New subject: [libvirt] [PATCH V1 3/4] Parse lists of values
This patch introduces a parser for parsing lists of values as for example
found in the XML here:
<parameter name='TEST' value='[10.1.2.3,10.2.3.4,
10.1.1.1]'/>
The list of values is then stored in the newly introduced data type
virNWFilterVarValue.
Adapt the XML schema to be able to handle lists.
Signed-off-by: Stefan Berger <stefanb(a)linux.vnet.ibm.com>
---
docs/schemas/nwfilter.rng | 29 ++++++----
src/conf/nwfilter_params.c | 123 +++++++++++++++++++++++++++++++++++++++++++--
2 files changed, 138 insertions(+), 14 deletions(-)
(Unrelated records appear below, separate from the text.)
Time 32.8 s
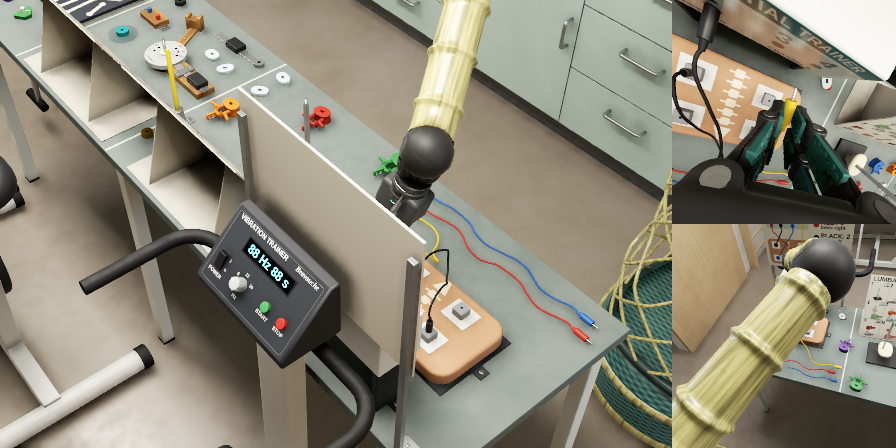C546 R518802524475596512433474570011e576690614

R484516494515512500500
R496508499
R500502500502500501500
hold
Index: libvirt-acl/src/conf/nwfilter_params.c
===================================================================
--- libvirt-acl.orig/src/conf/nwfilter_params.c
+++ libvirt-acl/src/conf/nwfilter_params.c
@@ -616,9 +618,124 @@ isValidVarValue(const char *value)
}
static virNWFilterVarValuePtr
-virNWFilterParseVarValue(const char *val)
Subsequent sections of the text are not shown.